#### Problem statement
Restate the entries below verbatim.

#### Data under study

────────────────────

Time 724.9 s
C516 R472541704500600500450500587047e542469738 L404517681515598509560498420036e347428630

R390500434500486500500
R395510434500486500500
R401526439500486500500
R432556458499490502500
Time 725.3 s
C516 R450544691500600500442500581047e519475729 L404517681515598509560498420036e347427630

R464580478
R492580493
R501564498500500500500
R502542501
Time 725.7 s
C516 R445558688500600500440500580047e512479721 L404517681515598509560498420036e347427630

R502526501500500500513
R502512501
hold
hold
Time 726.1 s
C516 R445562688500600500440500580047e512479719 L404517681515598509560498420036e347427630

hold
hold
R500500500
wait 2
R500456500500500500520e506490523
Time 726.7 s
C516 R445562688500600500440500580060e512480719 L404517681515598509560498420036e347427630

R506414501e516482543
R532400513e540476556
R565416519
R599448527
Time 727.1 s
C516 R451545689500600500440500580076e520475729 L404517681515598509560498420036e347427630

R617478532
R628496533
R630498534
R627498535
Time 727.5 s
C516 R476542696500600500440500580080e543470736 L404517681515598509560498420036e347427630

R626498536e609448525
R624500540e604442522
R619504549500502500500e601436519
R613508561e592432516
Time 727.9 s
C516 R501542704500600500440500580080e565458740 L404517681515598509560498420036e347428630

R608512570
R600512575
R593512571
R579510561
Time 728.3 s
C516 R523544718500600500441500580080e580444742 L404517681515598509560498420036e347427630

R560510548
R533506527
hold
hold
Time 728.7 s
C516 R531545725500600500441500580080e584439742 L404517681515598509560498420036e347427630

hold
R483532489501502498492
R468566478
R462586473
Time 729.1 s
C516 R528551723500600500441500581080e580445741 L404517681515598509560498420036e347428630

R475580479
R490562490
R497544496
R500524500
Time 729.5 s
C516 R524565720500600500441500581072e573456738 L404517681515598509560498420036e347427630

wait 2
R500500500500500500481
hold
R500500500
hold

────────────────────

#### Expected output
Time 724.9 s
C516 R472541704500600500450500587047e542469738 L404517681515598509560498420036e347428630

R390500434500486500500
R395510434500486500500
R401526439500486500500
R432556458499490502500
Time 725.3 s
C516 R450544691500600500442500581047e519475729 L404517681515598509560498420036e347427630

R464580478
R492580493
R501564498500500500500
R502542501
Time 725.7 s
C516 R445558688500600500440500580047e512479721 L404517681515598509560498420036e347427630

R502526501500500500513
R502512501
hold
hold
Time 726.1 s
C516 R445562688500600500440500580047e512479719 L404517681515598509560498420036e347427630

hold
hold
R500500500
wait 2
R500456500500500500520e506490523
Time 726.7 s
C516 R445562688500600500440500580060e512480719 L404517681515598509560498420036e347427630

R506414501e516482543
R532400513e540476556
R565416519
R599448527
Time 727.1 s
C516 R451545689500600500440500580076e520475729 L404517681515598509560498420036e347427630

R617478532
R628496533
R630498534
R627498535
Time 727.5 s
C516 R476542696500600500440500580080e543470736 L404517681515598509560498420036e347427630

R626498536e609448525
R624500540e604442522
R619504549500502500500e601436519
R613508561e592432516
Time 727.9 s
C516 R501542704500600500440500580080e565458740 L404517681515598509560498420036e347428630

R608512570
R600512575
R593512571
R579510561
Time 728.3 s
C516 R523544718500600500441500580080e580444742 L404517681515598509560498420036e347427630

R560510548
R533506527
hold
hold
Time 728.7 s
C516 R531545725500600500441500580080e584439742 L404517681515598509560498420036e347427630

hold
R483532489501502498492
R468566478
R462586473
Time 729.1 s
C516 R528551723500600500441500581080e580445741 L404517681515598509560498420036e347428630

R475580479
R490562490
R497544496
R500524500
Time 729.5 s
C516 R524565720500600500441500581072e573456738 L404517681515598509560498420036e347427630

wait 2
R500500500500500500481
hold
R500500500
hold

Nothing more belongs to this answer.